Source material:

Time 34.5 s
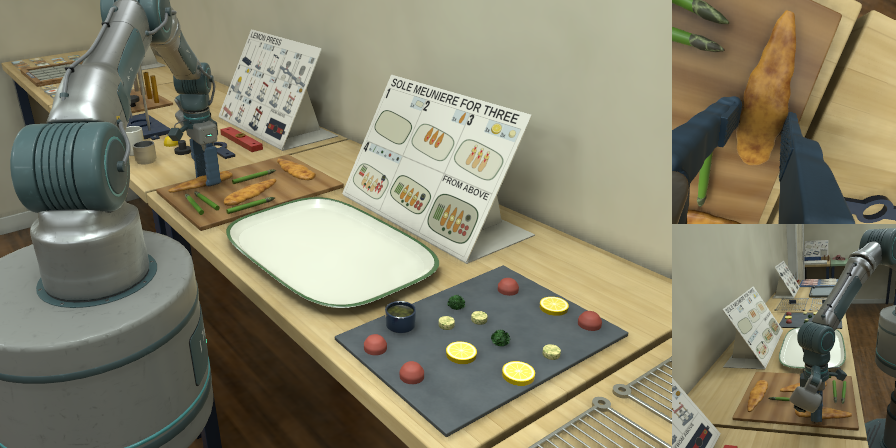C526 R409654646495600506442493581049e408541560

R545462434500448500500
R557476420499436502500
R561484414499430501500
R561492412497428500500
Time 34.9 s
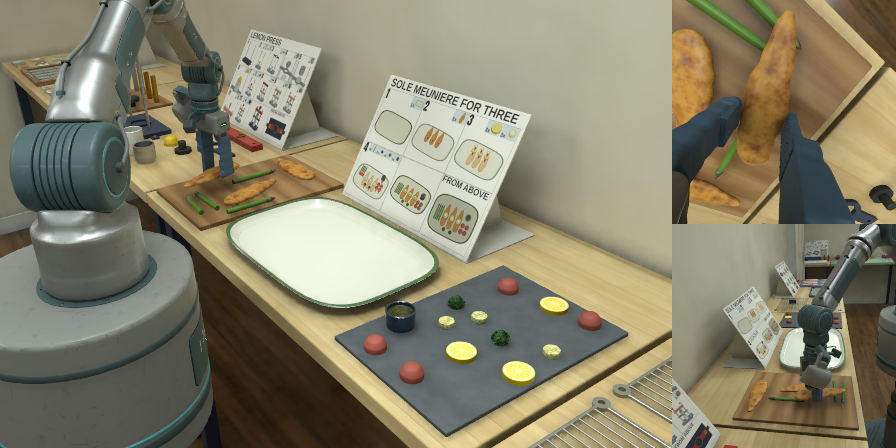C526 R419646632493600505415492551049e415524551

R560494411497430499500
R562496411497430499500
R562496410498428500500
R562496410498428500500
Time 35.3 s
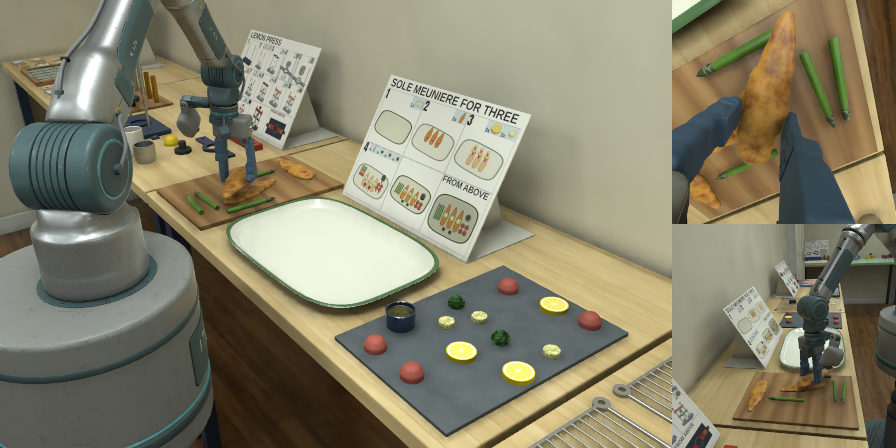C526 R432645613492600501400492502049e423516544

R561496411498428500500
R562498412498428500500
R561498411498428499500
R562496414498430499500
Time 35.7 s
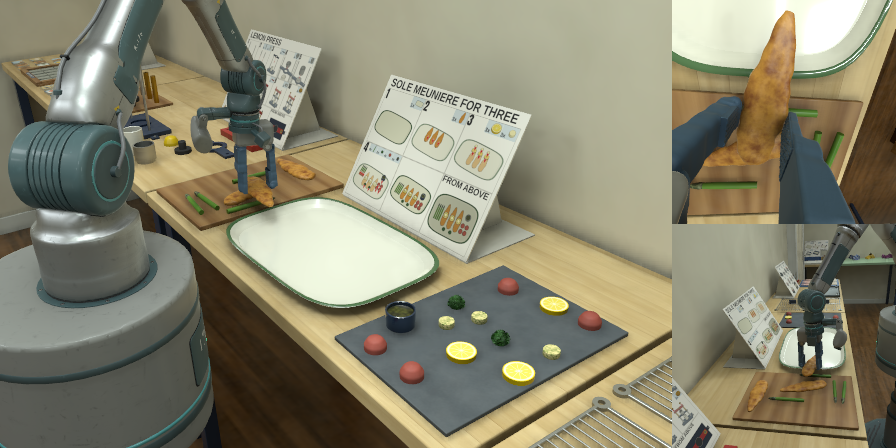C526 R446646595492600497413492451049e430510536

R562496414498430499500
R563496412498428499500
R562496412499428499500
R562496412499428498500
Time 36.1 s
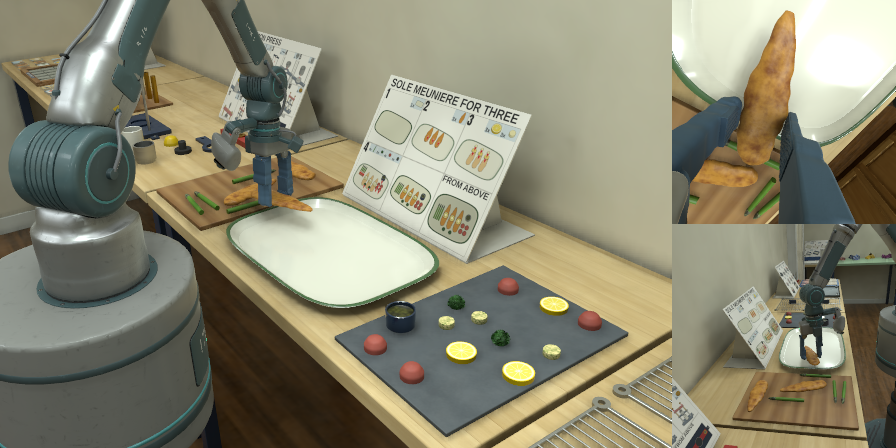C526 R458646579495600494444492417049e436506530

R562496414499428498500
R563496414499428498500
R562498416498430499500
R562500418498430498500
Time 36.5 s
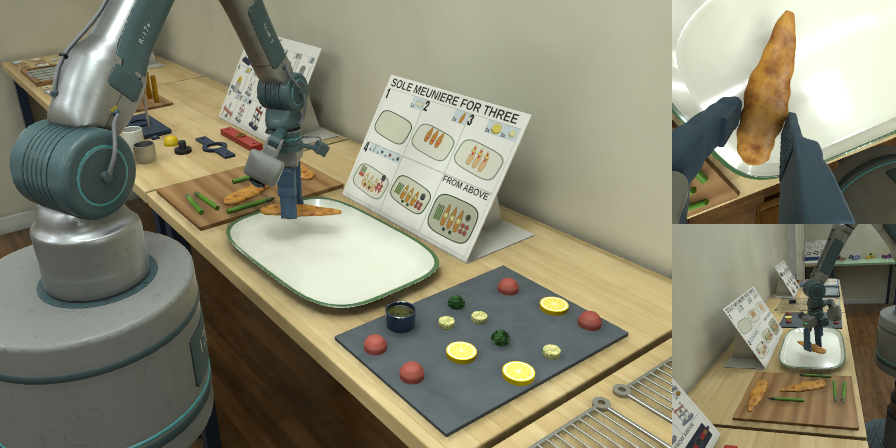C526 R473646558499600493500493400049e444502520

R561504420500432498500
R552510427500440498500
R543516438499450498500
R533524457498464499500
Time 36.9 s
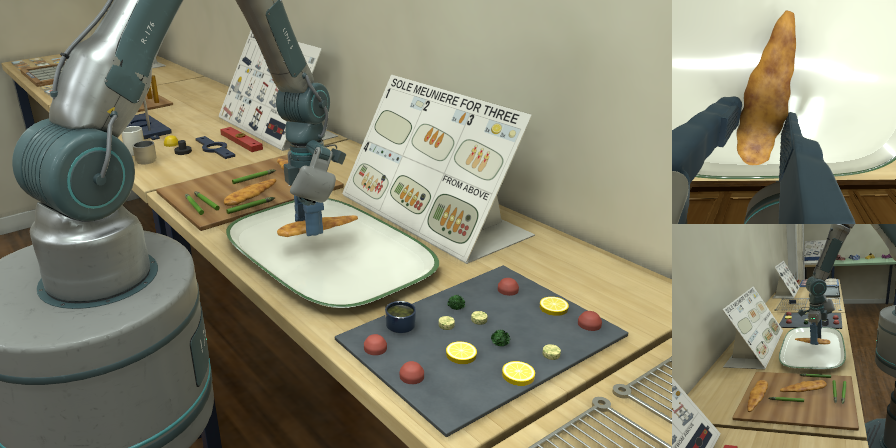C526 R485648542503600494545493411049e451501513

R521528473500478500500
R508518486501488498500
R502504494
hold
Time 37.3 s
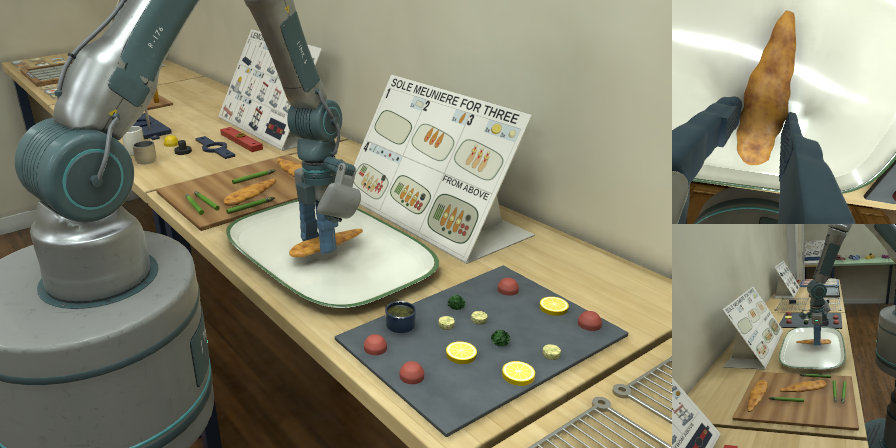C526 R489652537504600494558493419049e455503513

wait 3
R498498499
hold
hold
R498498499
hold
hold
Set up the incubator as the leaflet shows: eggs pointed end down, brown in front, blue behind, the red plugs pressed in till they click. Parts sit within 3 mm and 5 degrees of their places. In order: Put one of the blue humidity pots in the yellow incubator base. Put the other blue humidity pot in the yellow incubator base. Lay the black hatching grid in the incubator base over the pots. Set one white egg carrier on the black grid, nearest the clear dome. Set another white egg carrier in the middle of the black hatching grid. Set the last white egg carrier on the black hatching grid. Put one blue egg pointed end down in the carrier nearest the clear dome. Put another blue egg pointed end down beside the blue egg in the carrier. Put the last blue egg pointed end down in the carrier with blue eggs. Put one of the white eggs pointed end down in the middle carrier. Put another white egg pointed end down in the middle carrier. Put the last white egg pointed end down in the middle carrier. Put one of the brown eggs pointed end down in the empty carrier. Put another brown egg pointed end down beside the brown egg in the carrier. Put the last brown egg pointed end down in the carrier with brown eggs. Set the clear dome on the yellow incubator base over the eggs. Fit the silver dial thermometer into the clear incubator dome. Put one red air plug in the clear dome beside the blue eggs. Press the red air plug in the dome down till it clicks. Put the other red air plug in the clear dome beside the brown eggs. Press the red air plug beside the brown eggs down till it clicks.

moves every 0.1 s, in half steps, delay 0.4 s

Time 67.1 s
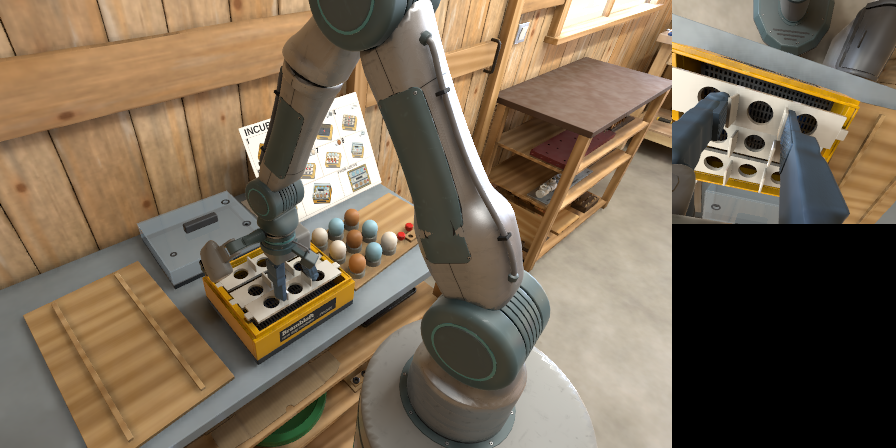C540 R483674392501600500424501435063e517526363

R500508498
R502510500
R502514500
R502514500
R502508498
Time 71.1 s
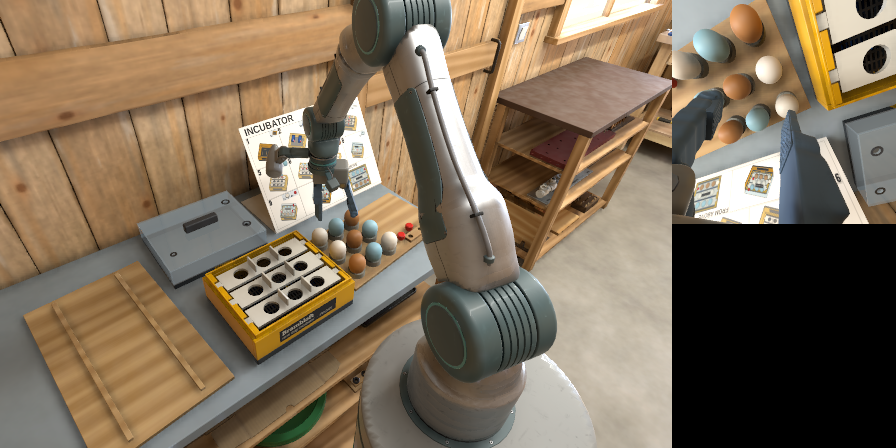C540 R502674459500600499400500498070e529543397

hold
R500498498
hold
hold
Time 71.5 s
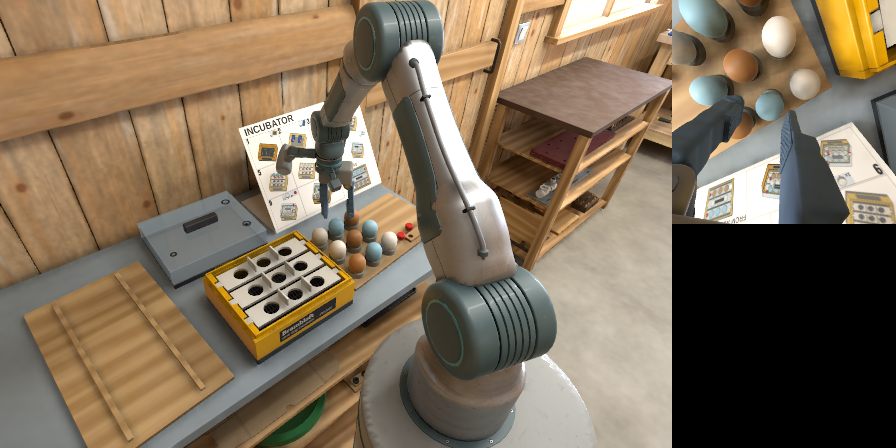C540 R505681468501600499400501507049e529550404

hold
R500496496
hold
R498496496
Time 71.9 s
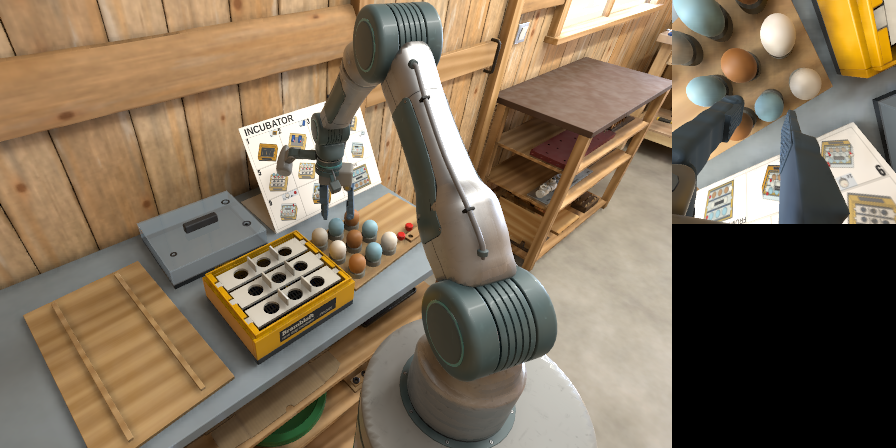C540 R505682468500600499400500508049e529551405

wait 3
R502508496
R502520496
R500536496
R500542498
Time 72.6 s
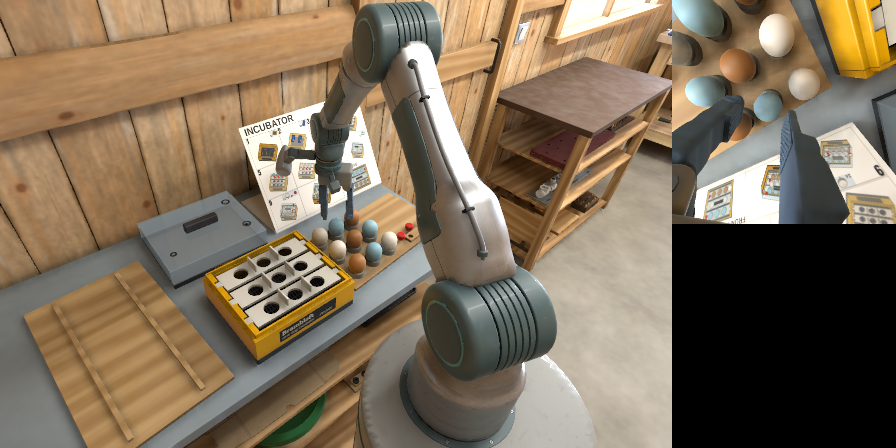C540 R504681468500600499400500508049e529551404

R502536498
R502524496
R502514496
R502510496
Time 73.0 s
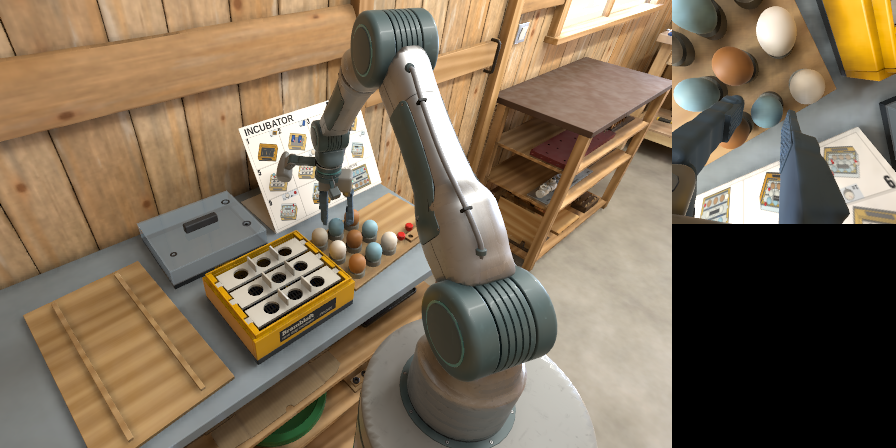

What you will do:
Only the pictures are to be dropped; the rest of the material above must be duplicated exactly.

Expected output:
Time 34.5 s
C526 R409654646495600506442493581049e408541560

R545462434500448500500
R557476420499436502500
R561484414499430501500
R561492412497428500500
Time 34.9 s
C526 R419646632493600505415492551049e415524551

R560494411497430499500
R562496411497430499500
R562496410498428500500
R562496410498428500500
Time 35.3 s
C526 R432645613492600501400492502049e423516544

R561496411498428500500
R562498412498428500500
R561498411498428499500
R562496414498430499500
Time 35.7 s
C526 R446646595492600497413492451049e430510536

R562496414498430499500
R563496412498428499500
R562496412499428499500
R562496412499428498500
Time 36.1 s
C526 R458646579495600494444492417049e436506530

R562496414499428498500
R563496414499428498500
R562498416498430499500
R562500418498430498500
Time 36.5 s
C526 R473646558499600493500493400049e444502520

R561504420500432498500
R552510427500440498500
R543516438499450498500
R533524457498464499500
Time 36.9 s
C526 R485648542503600494545493411049e451501513

R521528473500478500500
R508518486501488498500
R502504494
hold
Time 37.3 s
C526 R489652537504600494558493419049e455503513

wait 3
R498498499
hold
hold
R498498499
hold
hold
Set up the incubator as the leaflet shows: eggs pointed end down, brown in front, blue behind, the red plugs pressed in till they click. Parts sit within 3 mm and 5 degrees of their places. In order: Put one of the blue humidity pots in the yellow incubator base. Put the other blue humidity pot in the yellow incubator base. Lay the black hatching grid in the incubator base over the pots. Set one white egg carrier on the black grid, nearest the clear dome. Set another white egg carrier in the middle of the black hatching grid. Set the last white egg carrier on the black hatching grid. Put one blue egg pointed end down in the carrier nearest the clear dome. Put another blue egg pointed end down beside the blue egg in the carrier. Put the last blue egg pointed end down in the carrier with blue eggs. Put one of the white eggs pointed end down in the middle carrier. Put another white egg pointed end down in the middle carrier. Put the last white egg pointed end down in the middle carrier. Put one of the brown eggs pointed end down in the empty carrier. Put another brown egg pointed end down beside the brown egg in the carrier. Put the last brown egg pointed end down in the carrier with brown eggs. Set the clear dome on the yellow incubator base over the eggs. Fit the silver dial thermometer into the clear incubator dome. Put one red air plug in the clear dome beside the blue eggs. Press the red air plug in the dome down till it clicks. Put the other red air plug in the clear dome beside the brown eggs. Press the red air plug beside the brown eggs down till it clicks.

moves every 0.1 s, in half steps, delay 0.4 s

Time 67.1 s
C540 R483674392501600500424501435063e517526363

R500508498
R502510500
R502514500
R502514500
R502508498
Time 71.1 s
C540 R502674459500600499400500498070e529543397

hold
R500498498
hold
hold
Time 71.5 s
C540 R505681468501600499400501507049e529550404

hold
R500496496
hold
R498496496
Time 71.9 s
C540 R505682468500600499400500508049e529551405

wait 3
R502508496
R502520496
R500536496
R500542498
Time 72.6 s
C540 R504681468500600499400500508049e529551404

R502536498
R502524496
R502514496
R502510496
Time 73.0 s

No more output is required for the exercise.